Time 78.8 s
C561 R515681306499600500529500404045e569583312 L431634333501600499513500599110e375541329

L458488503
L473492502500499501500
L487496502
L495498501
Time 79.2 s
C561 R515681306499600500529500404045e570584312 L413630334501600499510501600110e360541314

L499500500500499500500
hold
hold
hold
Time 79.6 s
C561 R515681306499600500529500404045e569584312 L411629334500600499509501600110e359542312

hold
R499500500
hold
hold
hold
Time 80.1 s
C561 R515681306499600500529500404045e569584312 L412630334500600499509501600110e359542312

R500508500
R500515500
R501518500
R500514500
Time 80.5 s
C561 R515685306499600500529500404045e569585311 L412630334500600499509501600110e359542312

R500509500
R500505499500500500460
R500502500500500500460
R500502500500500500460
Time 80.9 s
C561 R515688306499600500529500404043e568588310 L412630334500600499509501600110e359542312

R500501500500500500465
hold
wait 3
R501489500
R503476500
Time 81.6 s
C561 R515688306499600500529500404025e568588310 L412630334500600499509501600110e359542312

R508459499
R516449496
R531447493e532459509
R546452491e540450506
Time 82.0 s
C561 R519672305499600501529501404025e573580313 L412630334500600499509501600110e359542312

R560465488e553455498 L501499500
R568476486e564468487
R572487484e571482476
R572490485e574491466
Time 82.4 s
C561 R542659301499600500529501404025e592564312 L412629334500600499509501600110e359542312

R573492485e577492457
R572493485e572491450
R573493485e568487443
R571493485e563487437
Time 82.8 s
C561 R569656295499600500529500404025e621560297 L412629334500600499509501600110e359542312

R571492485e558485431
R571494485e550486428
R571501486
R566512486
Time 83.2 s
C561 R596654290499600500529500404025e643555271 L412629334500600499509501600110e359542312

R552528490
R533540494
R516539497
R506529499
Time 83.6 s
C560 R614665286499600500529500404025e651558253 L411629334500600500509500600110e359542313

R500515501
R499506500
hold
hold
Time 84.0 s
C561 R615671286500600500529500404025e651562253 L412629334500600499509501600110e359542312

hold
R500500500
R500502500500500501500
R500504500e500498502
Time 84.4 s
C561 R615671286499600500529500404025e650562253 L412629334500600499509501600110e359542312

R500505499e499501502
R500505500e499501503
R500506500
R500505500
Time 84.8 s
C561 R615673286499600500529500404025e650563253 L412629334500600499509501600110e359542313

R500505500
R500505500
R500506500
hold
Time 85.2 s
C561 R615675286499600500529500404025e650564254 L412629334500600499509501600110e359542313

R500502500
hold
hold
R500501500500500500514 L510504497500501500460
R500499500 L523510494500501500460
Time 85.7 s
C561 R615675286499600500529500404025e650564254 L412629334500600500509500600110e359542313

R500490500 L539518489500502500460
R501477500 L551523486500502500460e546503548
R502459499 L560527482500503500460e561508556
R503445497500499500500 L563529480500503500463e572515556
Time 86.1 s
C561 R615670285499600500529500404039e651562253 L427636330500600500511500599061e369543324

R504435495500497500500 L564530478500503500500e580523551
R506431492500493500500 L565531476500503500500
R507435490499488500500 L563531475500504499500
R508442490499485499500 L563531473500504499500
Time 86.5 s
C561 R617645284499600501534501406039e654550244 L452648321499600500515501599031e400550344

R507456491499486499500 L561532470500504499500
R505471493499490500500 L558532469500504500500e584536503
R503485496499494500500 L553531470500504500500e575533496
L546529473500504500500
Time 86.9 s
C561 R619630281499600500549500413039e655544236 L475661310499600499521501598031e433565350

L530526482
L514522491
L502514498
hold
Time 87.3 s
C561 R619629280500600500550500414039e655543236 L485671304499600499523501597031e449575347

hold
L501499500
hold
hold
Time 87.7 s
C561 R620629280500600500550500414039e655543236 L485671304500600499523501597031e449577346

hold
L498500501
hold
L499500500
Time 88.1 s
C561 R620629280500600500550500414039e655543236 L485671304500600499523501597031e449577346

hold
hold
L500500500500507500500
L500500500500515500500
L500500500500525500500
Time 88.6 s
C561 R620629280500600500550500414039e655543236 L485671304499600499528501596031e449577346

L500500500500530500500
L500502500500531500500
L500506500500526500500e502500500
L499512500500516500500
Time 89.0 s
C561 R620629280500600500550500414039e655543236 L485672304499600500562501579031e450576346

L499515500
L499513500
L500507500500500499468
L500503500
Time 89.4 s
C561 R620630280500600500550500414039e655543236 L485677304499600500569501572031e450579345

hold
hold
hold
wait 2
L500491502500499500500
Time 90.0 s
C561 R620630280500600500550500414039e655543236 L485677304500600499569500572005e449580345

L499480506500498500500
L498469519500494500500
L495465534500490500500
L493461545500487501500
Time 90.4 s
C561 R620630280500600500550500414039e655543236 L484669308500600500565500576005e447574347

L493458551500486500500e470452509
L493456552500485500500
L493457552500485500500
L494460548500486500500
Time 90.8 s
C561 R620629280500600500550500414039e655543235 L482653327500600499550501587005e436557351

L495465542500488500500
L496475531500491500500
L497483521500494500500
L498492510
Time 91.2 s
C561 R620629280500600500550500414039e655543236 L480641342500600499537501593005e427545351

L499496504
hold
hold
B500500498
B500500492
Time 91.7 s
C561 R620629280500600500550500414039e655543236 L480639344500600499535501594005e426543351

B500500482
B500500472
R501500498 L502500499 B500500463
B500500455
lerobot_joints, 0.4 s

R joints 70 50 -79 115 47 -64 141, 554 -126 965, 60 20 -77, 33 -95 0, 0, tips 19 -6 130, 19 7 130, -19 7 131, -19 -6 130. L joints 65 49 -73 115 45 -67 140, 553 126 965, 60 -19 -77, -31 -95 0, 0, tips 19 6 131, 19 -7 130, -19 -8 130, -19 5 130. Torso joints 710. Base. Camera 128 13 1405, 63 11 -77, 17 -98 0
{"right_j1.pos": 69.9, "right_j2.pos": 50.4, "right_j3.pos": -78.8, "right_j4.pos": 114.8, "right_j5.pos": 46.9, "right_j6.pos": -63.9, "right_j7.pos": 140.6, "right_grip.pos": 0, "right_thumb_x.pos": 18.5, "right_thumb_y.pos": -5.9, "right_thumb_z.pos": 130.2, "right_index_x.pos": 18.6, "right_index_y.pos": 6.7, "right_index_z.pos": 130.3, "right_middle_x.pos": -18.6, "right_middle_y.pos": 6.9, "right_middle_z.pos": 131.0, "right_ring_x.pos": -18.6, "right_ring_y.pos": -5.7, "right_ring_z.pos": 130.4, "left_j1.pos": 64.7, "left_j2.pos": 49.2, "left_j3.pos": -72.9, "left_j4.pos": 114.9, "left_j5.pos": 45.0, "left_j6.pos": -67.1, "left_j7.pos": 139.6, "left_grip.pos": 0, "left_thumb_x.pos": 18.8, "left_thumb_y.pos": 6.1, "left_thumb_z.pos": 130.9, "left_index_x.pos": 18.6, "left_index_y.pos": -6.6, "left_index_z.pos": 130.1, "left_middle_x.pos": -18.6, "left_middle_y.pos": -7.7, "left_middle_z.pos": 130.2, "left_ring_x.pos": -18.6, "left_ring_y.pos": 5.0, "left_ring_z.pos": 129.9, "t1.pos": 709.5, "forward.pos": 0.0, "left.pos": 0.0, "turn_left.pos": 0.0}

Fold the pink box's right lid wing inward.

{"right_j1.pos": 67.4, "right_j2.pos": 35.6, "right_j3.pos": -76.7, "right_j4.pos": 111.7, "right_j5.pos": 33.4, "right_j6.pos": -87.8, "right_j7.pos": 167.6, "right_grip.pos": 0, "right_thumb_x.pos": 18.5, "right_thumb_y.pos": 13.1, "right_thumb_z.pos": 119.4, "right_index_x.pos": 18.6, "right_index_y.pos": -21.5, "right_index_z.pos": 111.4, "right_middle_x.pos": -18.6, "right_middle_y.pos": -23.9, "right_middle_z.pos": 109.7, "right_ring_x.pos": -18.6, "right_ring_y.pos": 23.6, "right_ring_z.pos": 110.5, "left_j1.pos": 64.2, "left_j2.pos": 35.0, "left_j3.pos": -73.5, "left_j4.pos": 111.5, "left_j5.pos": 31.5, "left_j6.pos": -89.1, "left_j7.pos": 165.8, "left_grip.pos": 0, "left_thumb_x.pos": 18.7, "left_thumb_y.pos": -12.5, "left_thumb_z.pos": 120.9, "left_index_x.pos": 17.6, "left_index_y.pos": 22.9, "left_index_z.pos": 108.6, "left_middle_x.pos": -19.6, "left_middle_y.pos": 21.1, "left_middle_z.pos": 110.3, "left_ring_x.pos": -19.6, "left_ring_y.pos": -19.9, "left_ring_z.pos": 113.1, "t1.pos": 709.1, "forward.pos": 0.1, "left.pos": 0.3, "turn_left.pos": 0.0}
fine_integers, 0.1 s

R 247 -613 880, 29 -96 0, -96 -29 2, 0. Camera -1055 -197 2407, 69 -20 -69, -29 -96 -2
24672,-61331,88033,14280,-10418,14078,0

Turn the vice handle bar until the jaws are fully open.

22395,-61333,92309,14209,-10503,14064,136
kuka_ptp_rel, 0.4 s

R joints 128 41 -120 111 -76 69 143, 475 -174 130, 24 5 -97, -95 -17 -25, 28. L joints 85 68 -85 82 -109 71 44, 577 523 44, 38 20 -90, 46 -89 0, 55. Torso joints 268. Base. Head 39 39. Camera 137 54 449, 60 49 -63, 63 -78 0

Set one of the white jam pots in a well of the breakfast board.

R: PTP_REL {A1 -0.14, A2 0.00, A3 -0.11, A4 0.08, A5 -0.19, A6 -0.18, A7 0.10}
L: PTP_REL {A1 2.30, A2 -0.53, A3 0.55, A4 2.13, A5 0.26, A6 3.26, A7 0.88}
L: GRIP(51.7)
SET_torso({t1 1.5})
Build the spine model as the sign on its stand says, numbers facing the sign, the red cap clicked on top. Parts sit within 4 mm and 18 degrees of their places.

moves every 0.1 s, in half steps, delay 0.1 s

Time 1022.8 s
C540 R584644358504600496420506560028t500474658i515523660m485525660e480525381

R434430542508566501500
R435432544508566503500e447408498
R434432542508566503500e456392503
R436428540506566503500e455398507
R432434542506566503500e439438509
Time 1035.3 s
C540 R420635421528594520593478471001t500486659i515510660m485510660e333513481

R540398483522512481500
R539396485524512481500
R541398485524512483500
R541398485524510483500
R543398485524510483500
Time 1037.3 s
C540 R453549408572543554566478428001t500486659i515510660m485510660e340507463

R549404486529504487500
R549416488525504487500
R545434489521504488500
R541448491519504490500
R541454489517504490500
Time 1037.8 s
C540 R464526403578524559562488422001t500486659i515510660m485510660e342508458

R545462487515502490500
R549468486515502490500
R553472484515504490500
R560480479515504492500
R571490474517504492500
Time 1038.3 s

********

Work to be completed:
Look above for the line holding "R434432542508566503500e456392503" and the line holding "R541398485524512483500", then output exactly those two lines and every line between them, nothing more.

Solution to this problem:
R434432542508566503500e456392503
R436428540506566503500e455398507
R432434542506566503500e439438509
Time 1035.3 s
C540 R420635421528594520593478471001t500486659i515510660m485510660e333513481

R540398483522512481500
R539396485524512481500
R541398485524512483500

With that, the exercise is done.